Actually, I know you’re kidding and all, but no less of a personage than Lois McMaster Bujold herself recommended romance writer Georgette Heyer to me. I was doing book reviews and made a snotty comment about how I like whatever book it was but I hated the “romance-novel” cover.
She very nicely pointed out that the sort of snobbery I was engaging in was exactly the same sort as the “Sci-Fi? You like reading about robots and brain-eaters?!” type of cretin. She also pointed out that her newest Miles book A Civil Campaign was (IIRC) nominated for both the Hugo and the Sapphire (romance) awards, so there can be some cross-influence. She claimed Heyer was complex and very, very funny.
I’ve just recently gotten a couple of the romance novels she’s recommended (Heyer is impossible to find used), so we’ll see.
That said, unless Heinlein came back from the dead and told me personally to do so, I wouldn’t caught dead reading a novel with Fabio on the cover.
Fenris
Betty and Veronica Double Digest
Yes, I’m serious.
[sub]I know I should just shut up but I feel I must explain[/sub]
I don’t like the new stories, but I love the B&V stories from the '70s and the '60s, especially those drawn by Dan DeCarlo. Betty and Veronica with their tiny little waists and pointy boobs, never a hair out of place, going to the malt shop and the sock hop and fighting over Archie.
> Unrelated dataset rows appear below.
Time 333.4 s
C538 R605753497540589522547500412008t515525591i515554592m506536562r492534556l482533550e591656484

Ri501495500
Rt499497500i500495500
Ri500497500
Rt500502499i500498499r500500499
They’re like . . . I dunno . . . Rockwellian, I guess. Happy American Youth as it never was. I buy B&VDD when I’m feeling blue or when I need something mindless to read. Lord knows there’s nothing more mindless than an Archie comic book.
Well, I’ve got a weakness for Robert Jordan’s stuff, as I admitted in another thread. But I’m swearing off it. One day.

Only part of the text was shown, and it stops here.